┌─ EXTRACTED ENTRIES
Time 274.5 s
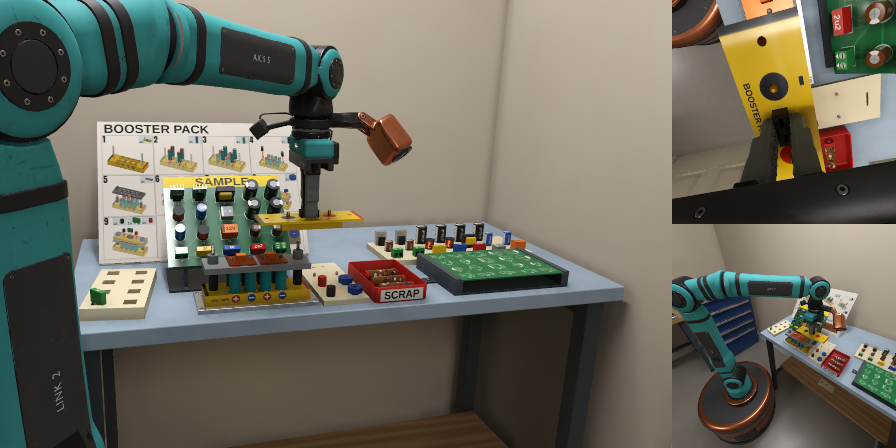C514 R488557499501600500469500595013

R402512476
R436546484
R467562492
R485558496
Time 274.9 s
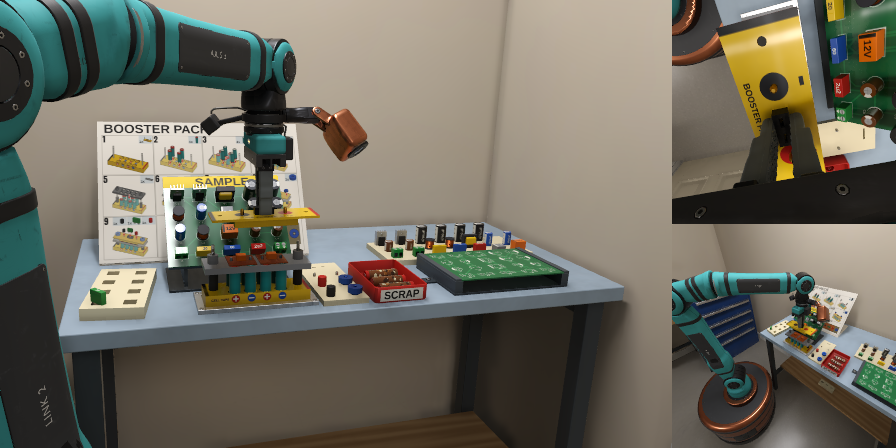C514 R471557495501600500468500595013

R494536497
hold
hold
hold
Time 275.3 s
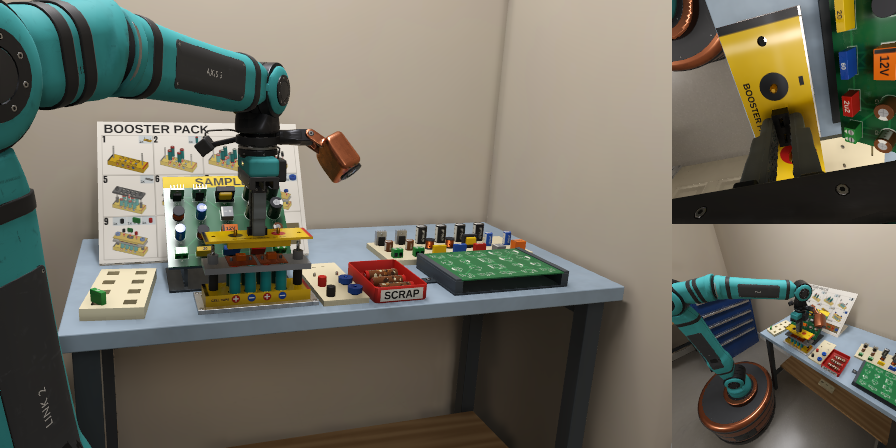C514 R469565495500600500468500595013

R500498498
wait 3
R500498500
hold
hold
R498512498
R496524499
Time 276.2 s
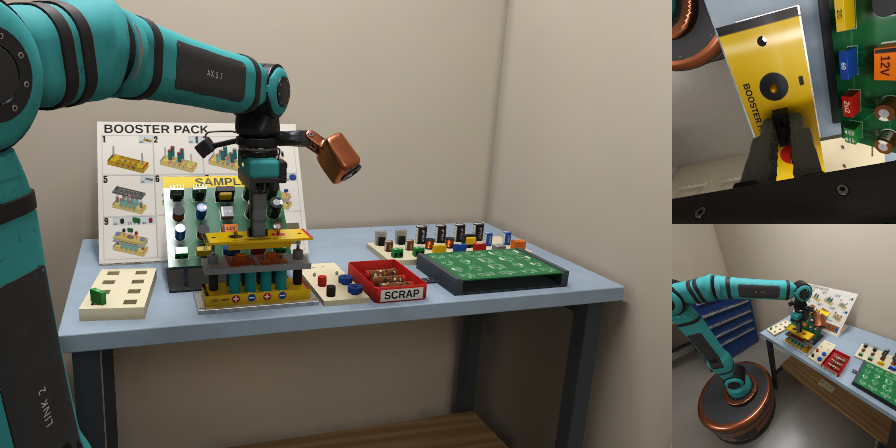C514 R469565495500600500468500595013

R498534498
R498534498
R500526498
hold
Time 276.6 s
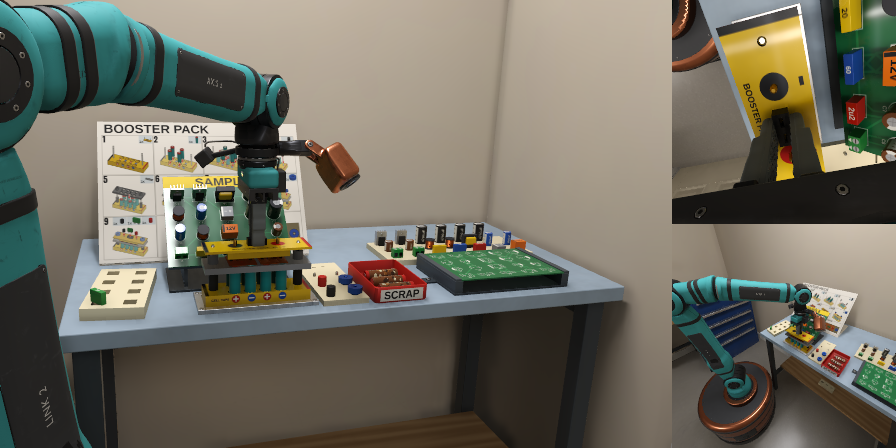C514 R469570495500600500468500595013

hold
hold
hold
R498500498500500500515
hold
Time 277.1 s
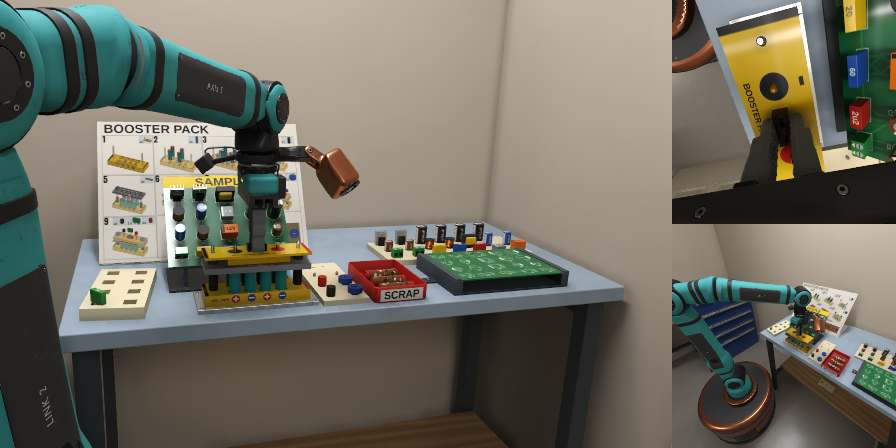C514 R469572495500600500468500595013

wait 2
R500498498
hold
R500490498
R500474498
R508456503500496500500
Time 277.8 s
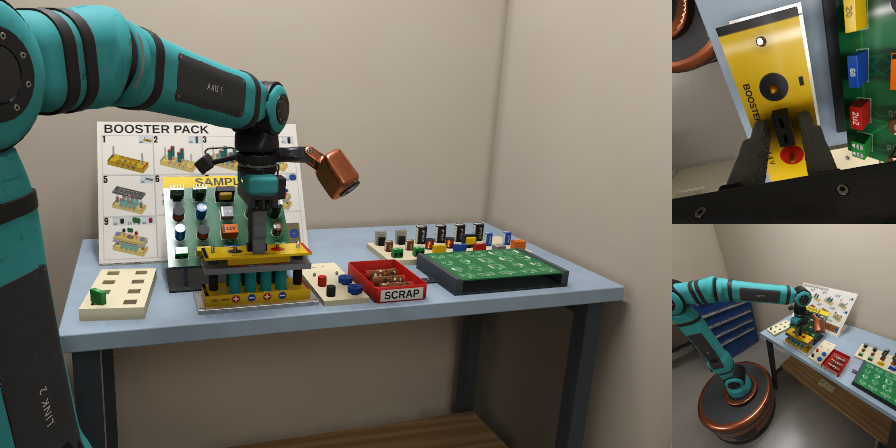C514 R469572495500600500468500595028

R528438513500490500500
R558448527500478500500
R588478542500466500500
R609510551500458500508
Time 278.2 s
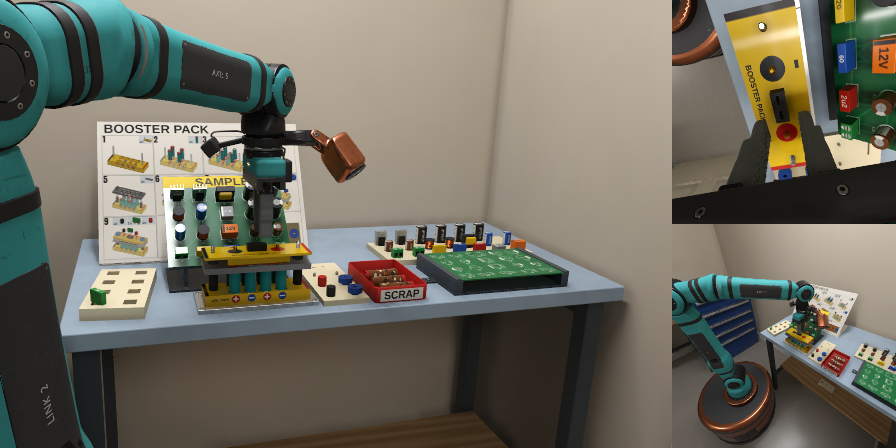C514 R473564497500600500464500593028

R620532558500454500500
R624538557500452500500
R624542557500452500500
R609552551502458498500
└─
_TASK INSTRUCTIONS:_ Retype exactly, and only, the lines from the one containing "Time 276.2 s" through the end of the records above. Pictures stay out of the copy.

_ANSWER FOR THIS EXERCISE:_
Time 276.2 s
C514 R469565495500600500468500595013

R498534498
R498534498
R500526498
hold
Time 276.6 s
C514 R469570495500600500468500595013

hold
hold
hold
R498500498500500500515
hold
Time 277.1 s
C514 R469572495500600500468500595013

wait 2
R500498498
hold
R500490498
R500474498
R508456503500496500500
Time 277.8 s
C514 R469572495500600500468500595028

R528438513500490500500
R558448527500478500500
R588478542500466500500
R609510551500458500508
Time 278.2 s
C514 R473564497500600500464500593028

R620532558500454500500
R624538557500452500500
R624542557500452500500
R609552551502458498500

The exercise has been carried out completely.